LINE-1 DNA methylation data from targeted bisulphite sequencing were parsed into GTF files (for different regions of interest) using make_gtf.R. After alignment of HiMeDIP data using patcher_align.sh, reads were counted at the bisulphite-covered regions with count_reads.sh.
Read counts from above were further processed with enrichment_analysis.R, wherein counts are normalised and coupled to the bisulphite data. The same script then generates plots correlating enrichment with bisulphite data (Figure 4B and Supplementary Figure 5A), as well as plots correlating the difference in DNA methylation measured by the two techniques (Figure 4C and Supplementary Figure 5B).
Normalised bigWig files were generated in peak_detection.sh (used in Figures 4E and 5C, and Supplementary Figure 6B), which then performs peak detection using MACS2, and intersects them with the LINE-1 regions, as well as with RepeatMasker. These peak intersections were then analysed in peak_analysis.R to generate the plots in Figures 4D and 5A.
The SVA heatmaps in Figure 5B were generated with sva_heatmaps.sh. To correlate SVA methylation with gene expression, gene TSSs were extracted with get_TSS.R, and the closest SVA element determined with bedtools (generating TSS_closest_SVA.bed). HiMeDIP read counts at SVAs, and RNA-seq reads counts at genes were generated with htseq-count. SVA_analysis.R then compiles these data to generate the scatter plot in Supplementary Figure 6A.
All data were aligned with PAtChER using patcher_align.sh and furher processed with make_bigwigs.sh to extract unique reads and generate bigWig files.

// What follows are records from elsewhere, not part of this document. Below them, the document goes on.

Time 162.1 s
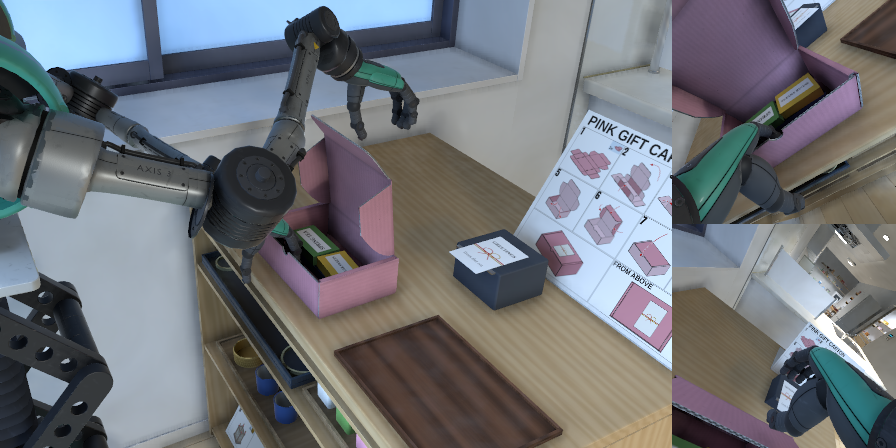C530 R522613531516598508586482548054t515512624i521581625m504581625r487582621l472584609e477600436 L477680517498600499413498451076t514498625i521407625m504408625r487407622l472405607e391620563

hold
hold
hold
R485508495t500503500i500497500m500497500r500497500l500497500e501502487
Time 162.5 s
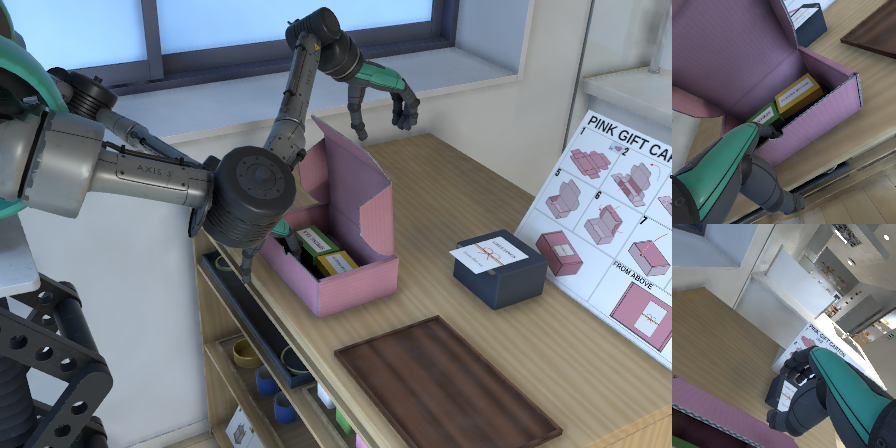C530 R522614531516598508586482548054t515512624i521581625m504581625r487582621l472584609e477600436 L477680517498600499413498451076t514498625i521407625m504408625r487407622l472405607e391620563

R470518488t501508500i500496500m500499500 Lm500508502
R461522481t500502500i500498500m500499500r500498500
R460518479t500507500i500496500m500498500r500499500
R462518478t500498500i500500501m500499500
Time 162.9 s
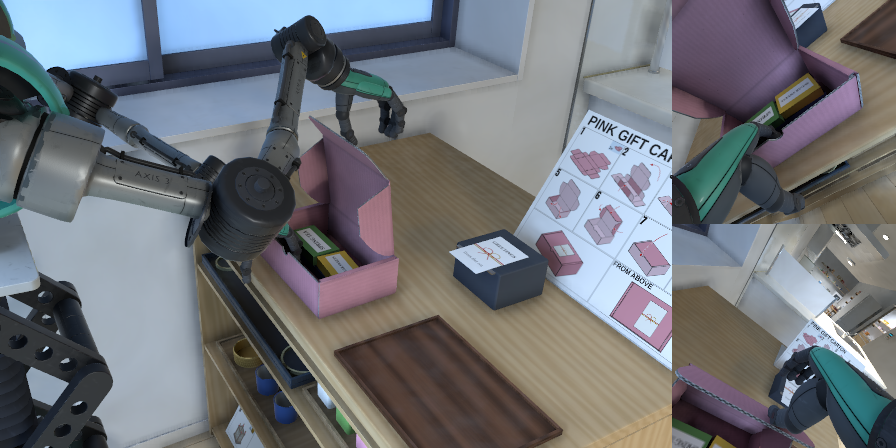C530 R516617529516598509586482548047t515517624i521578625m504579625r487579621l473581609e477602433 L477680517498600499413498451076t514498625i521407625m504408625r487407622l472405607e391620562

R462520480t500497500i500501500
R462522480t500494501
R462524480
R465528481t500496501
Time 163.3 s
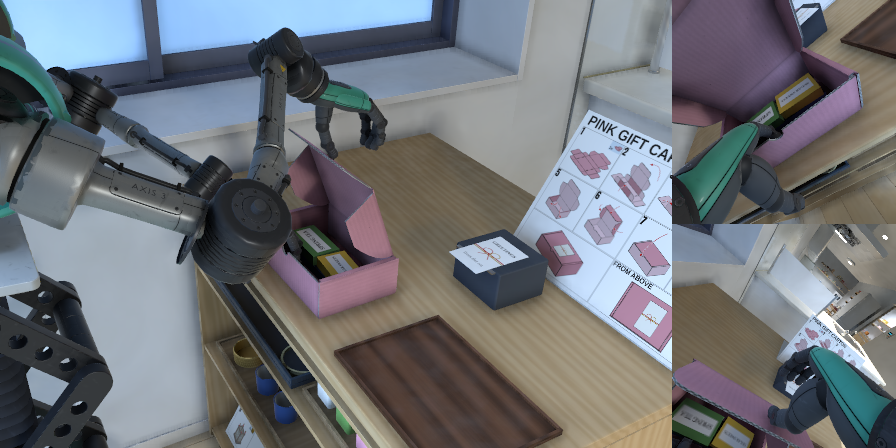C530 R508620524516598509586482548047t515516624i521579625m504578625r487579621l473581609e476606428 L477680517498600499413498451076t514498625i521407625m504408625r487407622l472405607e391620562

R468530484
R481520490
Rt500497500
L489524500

Normalised bigWig files were generated in peak_detection.sh, which then performs peak detection using MACS2, and intersects them with RepeatMasker. These peak intersections were then analysed in peak_analysis.R to generate the plot in Supplementary Figure 6C. The RLTR10-int heatmaps in Supplementary Figure 6D were generated with rltr10_heatmaps.sh.

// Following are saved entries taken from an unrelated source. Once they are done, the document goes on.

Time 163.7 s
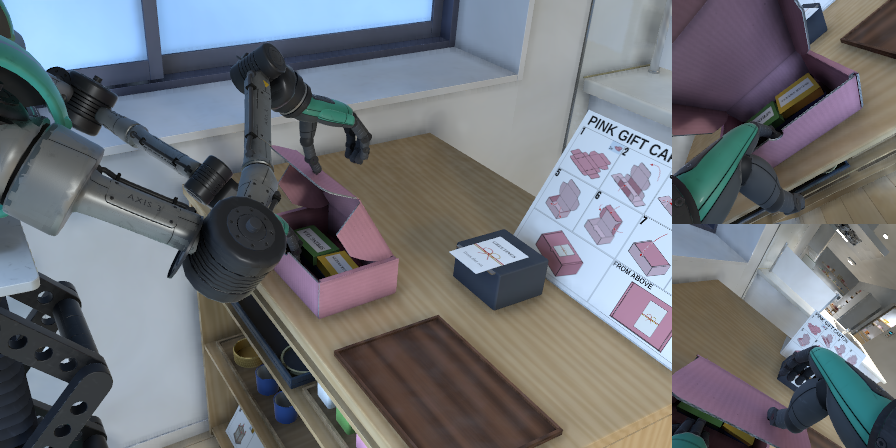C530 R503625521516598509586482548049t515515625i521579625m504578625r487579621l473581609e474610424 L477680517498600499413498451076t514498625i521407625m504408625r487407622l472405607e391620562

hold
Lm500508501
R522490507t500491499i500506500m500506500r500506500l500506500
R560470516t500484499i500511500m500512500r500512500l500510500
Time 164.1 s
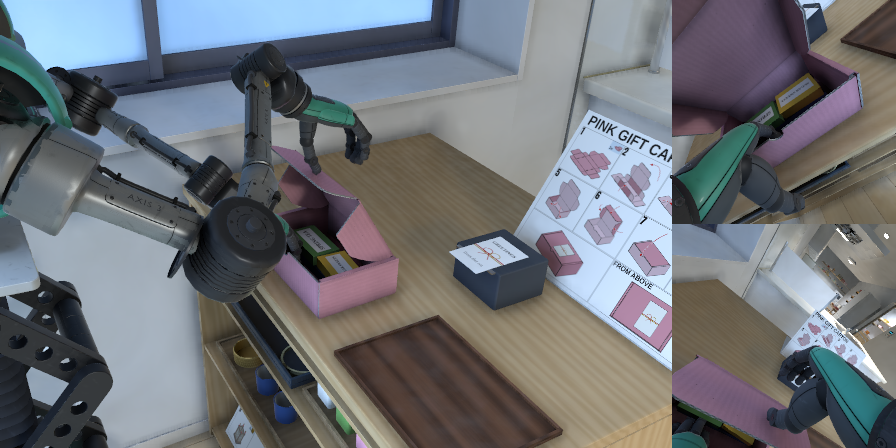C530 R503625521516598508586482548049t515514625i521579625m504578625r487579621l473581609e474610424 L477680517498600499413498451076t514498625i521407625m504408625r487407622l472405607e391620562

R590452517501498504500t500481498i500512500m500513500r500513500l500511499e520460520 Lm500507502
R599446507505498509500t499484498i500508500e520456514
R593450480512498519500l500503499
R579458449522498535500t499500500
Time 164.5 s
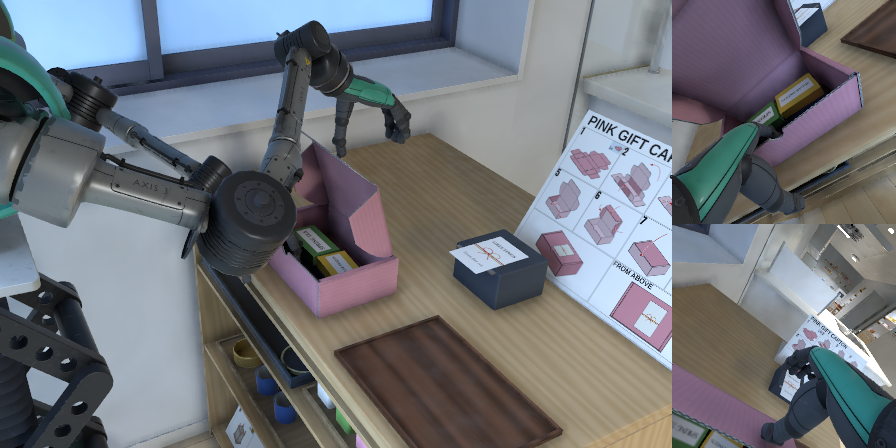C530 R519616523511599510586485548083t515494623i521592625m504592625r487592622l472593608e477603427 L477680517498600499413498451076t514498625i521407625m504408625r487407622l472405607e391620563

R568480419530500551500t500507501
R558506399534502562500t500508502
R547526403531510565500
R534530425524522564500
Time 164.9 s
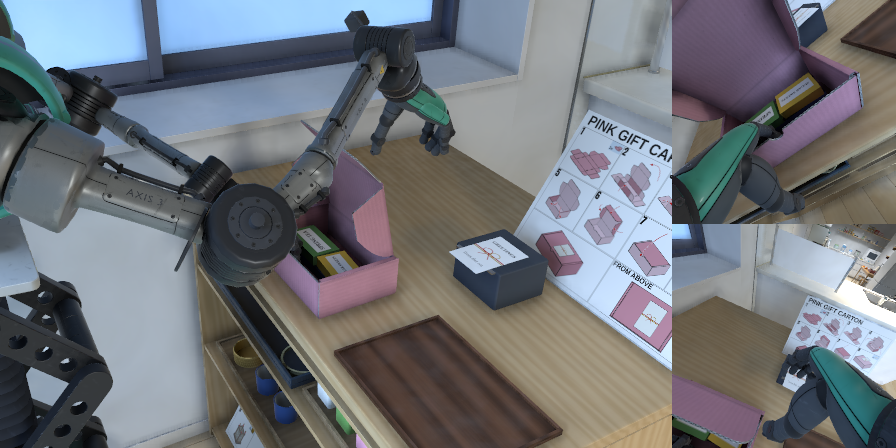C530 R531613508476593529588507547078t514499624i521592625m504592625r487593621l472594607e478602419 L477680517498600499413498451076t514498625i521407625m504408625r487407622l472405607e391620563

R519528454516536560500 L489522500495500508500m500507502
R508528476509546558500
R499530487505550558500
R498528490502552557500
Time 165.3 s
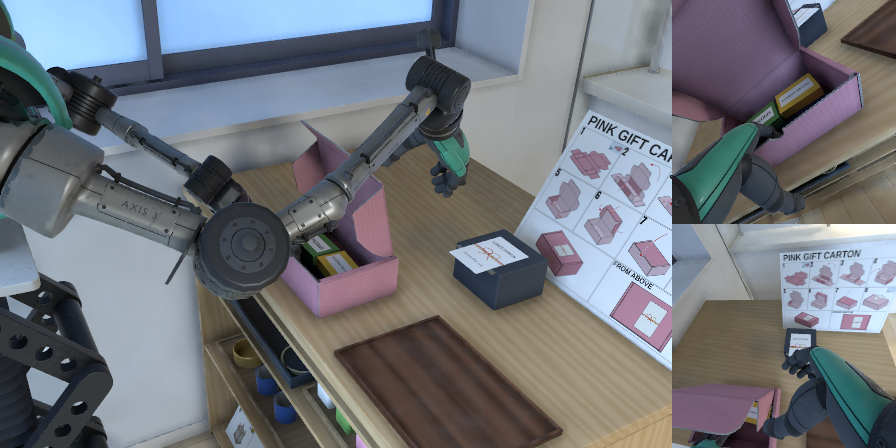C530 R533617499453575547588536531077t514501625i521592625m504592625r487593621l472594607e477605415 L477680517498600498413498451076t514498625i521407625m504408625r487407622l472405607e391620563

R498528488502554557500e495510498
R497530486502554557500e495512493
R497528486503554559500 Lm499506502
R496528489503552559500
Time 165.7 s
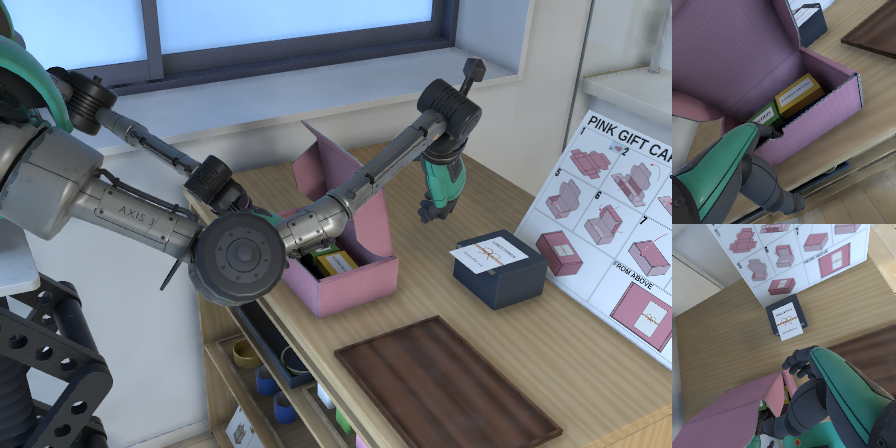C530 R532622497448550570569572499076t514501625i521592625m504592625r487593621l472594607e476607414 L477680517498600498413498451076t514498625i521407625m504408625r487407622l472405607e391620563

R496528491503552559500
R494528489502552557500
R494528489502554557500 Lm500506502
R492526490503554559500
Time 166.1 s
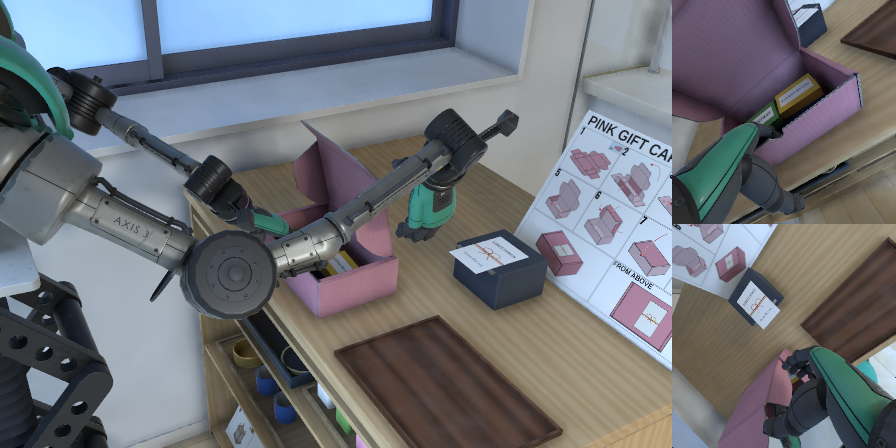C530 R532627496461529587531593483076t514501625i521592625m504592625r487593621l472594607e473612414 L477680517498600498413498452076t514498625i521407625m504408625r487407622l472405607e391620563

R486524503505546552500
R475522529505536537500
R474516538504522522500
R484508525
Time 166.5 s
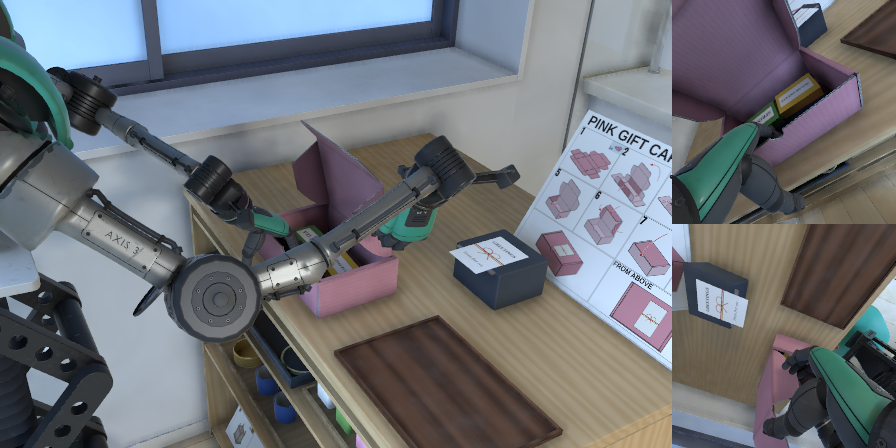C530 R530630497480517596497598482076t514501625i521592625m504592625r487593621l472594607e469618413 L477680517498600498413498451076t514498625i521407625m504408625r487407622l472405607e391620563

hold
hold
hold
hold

Normalised bigWig files were generated in peak_detection.sh (used in Figure 5F), which then performs peak detection using MACS2, and intersects them with RepeatMasker. These peak intersections were then analysed in peak_analysis.R to generate the plot in Figure 5D. The MERVL-int heatmaps in Figure 5E were generated with mervl_heatmaps.sh.

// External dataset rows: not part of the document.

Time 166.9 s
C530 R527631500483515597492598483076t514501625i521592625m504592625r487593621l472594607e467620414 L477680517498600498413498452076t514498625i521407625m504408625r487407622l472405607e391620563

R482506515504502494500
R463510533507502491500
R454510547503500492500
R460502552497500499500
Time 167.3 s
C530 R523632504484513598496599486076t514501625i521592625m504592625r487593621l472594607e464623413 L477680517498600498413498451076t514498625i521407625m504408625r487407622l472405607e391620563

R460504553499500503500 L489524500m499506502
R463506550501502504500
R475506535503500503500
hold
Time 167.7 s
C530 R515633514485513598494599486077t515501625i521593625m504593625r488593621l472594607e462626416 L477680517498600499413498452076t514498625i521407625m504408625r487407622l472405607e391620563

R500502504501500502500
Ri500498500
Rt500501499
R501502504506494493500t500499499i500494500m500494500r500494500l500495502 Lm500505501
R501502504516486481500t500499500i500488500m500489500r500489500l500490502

The MERVL-int heatmaps in Figure 5G were generated with mervl_heatmaps.sh, which also performs k-means clustering of the elements. The nearest genes to elements in these clusters were extracted using bedtools, and RNA-seq reads within genes counted using htseq-counts. These data were processed in MERVL_context.R to generate the plots in Figures 5H and 5I. The same script takes an annotation of spatial A and B compartments to generate the plot in Figure 5J.